In the months since, the current government led by Ranil Wickremesinghe—allied with the party of the disgraced Rajapaksa family—has appeared savvier than its predecessor, implementing a quota system to manage fuel distribution and end the queues. However, the government has also tripled fuel prices, which has severely dampened demand. Fuel consumption is half of what it was a year ago, bringing economic activity to a grinding halt. Inflation has skyrocketed, with food inflation peaking at 94 percent in September 2022. A quarter of Sri Lankans are facing severe food insecurity; household incomes across the board have decreased. The Central Bank dramatically doubled interest rates, making access to credit for economic activity extraordinarily difficult. Rural livelihoods have been disrupted. Many small businesses are collapsing.

The country’s default and its remaining pathways forward reveal the fault lines of a messy and intractable process. While the most visible aspects of the crisis that captured the attention of news media last year may have disappeared, the ongoing breakdown points to fundamental flaws in the global economy. These include the lack of a credible mechanism for resolving debt crises in peripheral countries like Sri Lanka, along with the possibility of a lost decade, if not longer, for development in many parts of the world.

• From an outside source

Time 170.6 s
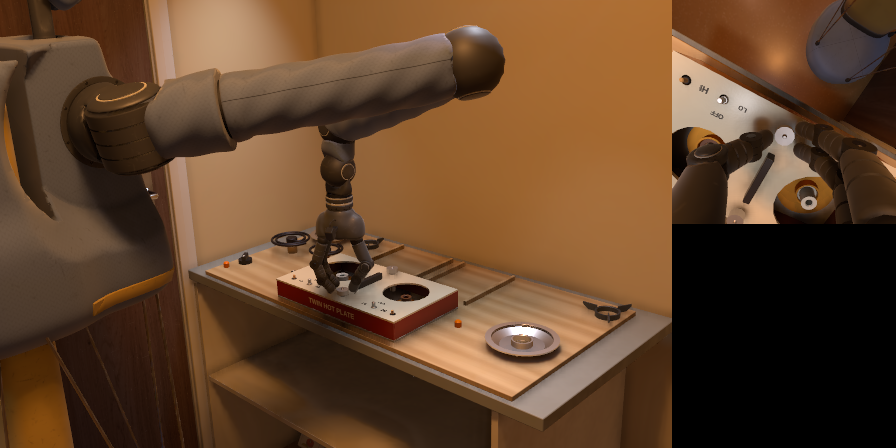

Sri Lanka is already experiencing the unsustainable consequences of an International Monetary Fund (IMF) policy package, though it is yet to receive even the first infusion of IMF funds under a promised agreement of USD 2.9 billion, reached in September 2022. The IMF has demanded that Sri Lanka first obtain assurances from bilateral and private creditors, in addition to developing concrete plans to achieve a primary surplus by 2025 to conform with the IMF’s Debt Sustainability Analysis. 

The problems associated with the IMF’s policy package have been caught in geopolitical rhetoric. The US alleges that Sri Lanka is the victim of a Chinese debt trap. In fact, Sri Lanka is in an IMF trap. The structural consequences of over four decades of neoliberal policies have exploded into view with the receding welfare state, a ballooning import bill, and investment in infrastructure without returns, all of which relied on inflows of speculative capital. Framing Sri Lanka’s crisis within a narrative of geopolitical competition obscures the core dilemmas of the global economy. Will the evident breakdown force a reckoning with the present order, or will it be used as an excuse to inflict more suffering?

Foreshadowing the crisis

The current predicament seems to anticipate a wave of sovereign defaults with consequences as profound as the Latin American debt crisis of the 1980s. That moment signaled the beginning of “structural adjustment” as part of bailout agreements for countries in the periphery. The Bretton Woods institutions—the IMF and World Bank—originated in the aftermath of World War II as part of an attempt to coordinate global efforts to avoid another systemic breakdown. Intensifying debt crises in the 1980s forced a response from the US, which steered the creation of the Brady Plan to help Latin American countries undertake debt swaps. Bailouts from the IMF, however, came with strict fiscal conditionalities, complementing neoliberal policies in the core countries.